Cuando conmemoramos los 80 años de la liberación de Auschwitz –espejo del genocidio nazi- nos encontramos con viejas palabras que ponen en marcha de nuevo la maquinaria del aplastamiento de la vida: emergencia nacional, deportaciones, incremento de gastos militares o limpieza étnica. Las empresas convertidas en nuevos gobernantes aparcan sus planes de igualdad, entierran sus medidas de inclusión en la diversidad y sacan a relucir sus hachas de guerra. En el horizonte, Gaza se visualiza como una oportunidad de negocio turístico y el tecnofeudalismo, vocablo acuñado por Yanis Varoufakis, se adueña del mapa global al ritmo que marcan las plataformas digitales.

La ideología de la seguridad necesita enemigos a los que aplastar. Y todo pasa por dar la espalda a la realidad y evitar el encuentro con el diferente. O evitar la digestión de lo inesperado que irrumpe en nuestras vidas y no sabemos descifrar. El odio no surge de forma espontánea. Tiene forma de círculo que comienza por la ignorancia. Cuando me encuentro con algo desconocido y no lo trato, lo ignoro, y esa ignorancia se transforma en miedo. Aquello que no entiendo, lo que me supera, lo que me genera incertidumbre toma forma de miedo atávico. Si no trato ese miedo y lo dejo evolucionar, se convertirá en odio, que al no poder domesticarlo rápidamente torna en ira, y la ira incontrolable solo tiene un nombre: violencia. Violencia contra los más indefensos y contra la fragilidad de la vida en la Tierra.

El odio no solo lleva a la confrontación sino a la pérdida de referencias democráticas. Las nuevas generaciones están creciendo en el desprecio a la democracia como forma de convivencia en el seno de sociedades plurales. Lo normal es usar la fuerza, gritar, despreciar. Es lo que ven y consumen de manera habitual. Tratar la ignorancia, el miedo, la ira, el odio o la violencia es desmontar el mecanismo demoledor que se convierte en maquinaria de aniquilamiento del otro. Necesitamos fuertes dosis de comprensión de la realidad, información veraz, empatía ante el sufrimiento ajeno e identificación de patrones de conducta marcados por el prejuicio y por los miedos. Un mínimo resquicio de humanización solicita ensanchar la mente y el corazón ante tanta crueldad.
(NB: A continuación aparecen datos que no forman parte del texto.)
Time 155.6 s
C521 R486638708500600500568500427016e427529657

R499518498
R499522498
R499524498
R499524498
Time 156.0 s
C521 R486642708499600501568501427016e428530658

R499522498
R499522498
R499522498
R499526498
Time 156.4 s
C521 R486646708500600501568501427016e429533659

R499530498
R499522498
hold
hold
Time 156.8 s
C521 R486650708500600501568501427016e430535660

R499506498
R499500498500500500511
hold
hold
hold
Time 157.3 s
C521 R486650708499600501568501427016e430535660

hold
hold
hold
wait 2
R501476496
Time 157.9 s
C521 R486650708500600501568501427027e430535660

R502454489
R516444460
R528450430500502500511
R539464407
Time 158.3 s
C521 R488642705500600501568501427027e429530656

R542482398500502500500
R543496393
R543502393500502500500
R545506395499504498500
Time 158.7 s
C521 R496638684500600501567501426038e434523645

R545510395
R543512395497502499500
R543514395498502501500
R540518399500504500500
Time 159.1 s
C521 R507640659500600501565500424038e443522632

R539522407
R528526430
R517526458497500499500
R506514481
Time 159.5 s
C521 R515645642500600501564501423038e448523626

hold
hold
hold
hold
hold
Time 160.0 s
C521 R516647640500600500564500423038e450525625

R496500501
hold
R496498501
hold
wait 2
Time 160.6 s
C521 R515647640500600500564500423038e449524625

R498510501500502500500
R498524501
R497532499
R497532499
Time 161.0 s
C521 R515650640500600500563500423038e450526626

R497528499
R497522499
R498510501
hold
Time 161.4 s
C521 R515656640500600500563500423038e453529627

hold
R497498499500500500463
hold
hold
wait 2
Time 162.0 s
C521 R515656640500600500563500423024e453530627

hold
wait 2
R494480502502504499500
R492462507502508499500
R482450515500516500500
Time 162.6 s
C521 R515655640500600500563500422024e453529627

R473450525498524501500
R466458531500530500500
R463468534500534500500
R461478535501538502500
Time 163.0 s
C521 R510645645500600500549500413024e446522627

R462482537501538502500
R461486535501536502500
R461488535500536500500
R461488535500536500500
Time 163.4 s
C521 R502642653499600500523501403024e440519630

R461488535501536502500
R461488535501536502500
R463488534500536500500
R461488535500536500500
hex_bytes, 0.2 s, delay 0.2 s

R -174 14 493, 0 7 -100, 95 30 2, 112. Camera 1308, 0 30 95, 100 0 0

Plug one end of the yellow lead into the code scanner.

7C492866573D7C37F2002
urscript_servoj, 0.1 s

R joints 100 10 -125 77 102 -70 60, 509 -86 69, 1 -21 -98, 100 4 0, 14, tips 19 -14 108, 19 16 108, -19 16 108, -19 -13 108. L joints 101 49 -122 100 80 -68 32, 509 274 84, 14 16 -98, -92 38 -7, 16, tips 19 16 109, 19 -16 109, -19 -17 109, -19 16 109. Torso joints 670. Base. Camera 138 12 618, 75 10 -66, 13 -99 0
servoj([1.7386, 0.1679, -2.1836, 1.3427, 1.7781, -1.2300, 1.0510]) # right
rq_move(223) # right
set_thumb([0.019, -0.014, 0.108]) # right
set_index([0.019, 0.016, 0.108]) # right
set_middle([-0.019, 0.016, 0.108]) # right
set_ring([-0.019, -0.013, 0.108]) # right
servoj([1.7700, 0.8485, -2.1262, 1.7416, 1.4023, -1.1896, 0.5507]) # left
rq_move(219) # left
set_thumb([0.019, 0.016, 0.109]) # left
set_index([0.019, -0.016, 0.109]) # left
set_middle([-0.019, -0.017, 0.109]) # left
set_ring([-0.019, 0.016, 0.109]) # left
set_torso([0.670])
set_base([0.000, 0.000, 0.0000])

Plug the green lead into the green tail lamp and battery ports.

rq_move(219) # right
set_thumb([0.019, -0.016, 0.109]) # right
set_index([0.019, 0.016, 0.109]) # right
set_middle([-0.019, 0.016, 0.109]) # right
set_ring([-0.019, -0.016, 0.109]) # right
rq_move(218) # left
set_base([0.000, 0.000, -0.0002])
La internacional del odio es el exponente de la última fase del paradigma del crecimiento económico indefinido, que se asienta en un patriarcado guerrero tan demoledor como inhumano. Son los estertores de lo que quiere morir matando con los votos de las mayorías de corazón duro. Como en el ascenso del nazismo, la ignorancia produce monstruos difíciles de domesticar.

Mientras tanto, nuestra alternativa sigue en pie. El cuidado tiene forma de decreto ómnibus: cuidado de uno mismo, de los demás y del planeta. El pack es innegociable si no queremos manipular también el cuidado. Y eso pasa de manera urgente por cuidar la democracia, como tantas veces ha venido insistiendo infructuosamente Manuela Carmena. Quien sabe de sufrimientos evitables valora lo que tiene. Es momento de no perder la vista, valorar y defender los derechos conseguidos y los cuidados desarrollados en empresas, organizaciones, asociaciones, colegios y universidades. Un horizonte humanizador depende de la aportación de cada cual en la protección de la dignidad de todos los seres humanos y en la defensa de lo público como garantía de poder habitar nuestra casa común en paz.

La vieja advertencia de Edgar Morin se mantiene: navegamos en medio de un océano de incertidumbres a través de archipiélagos de certezas. Y la estela de la certidumbre a seguir la dejó la obispa de la Iglesia episcopal Mariann Budde, que se atrevió a mostrar ante Trump que la entraña de lo humano acampa en la misericordia y en la justicia. Tras reconocer que la cultura del desprecio que se ha normalizado amenaza con destruir la convivencia, añadió: “nuestro Dios nos enseña que debemos ser misericordiosos con el extranjero, porque todos fuimos extranjeros en esta tierra”. Ellos somos nosotros.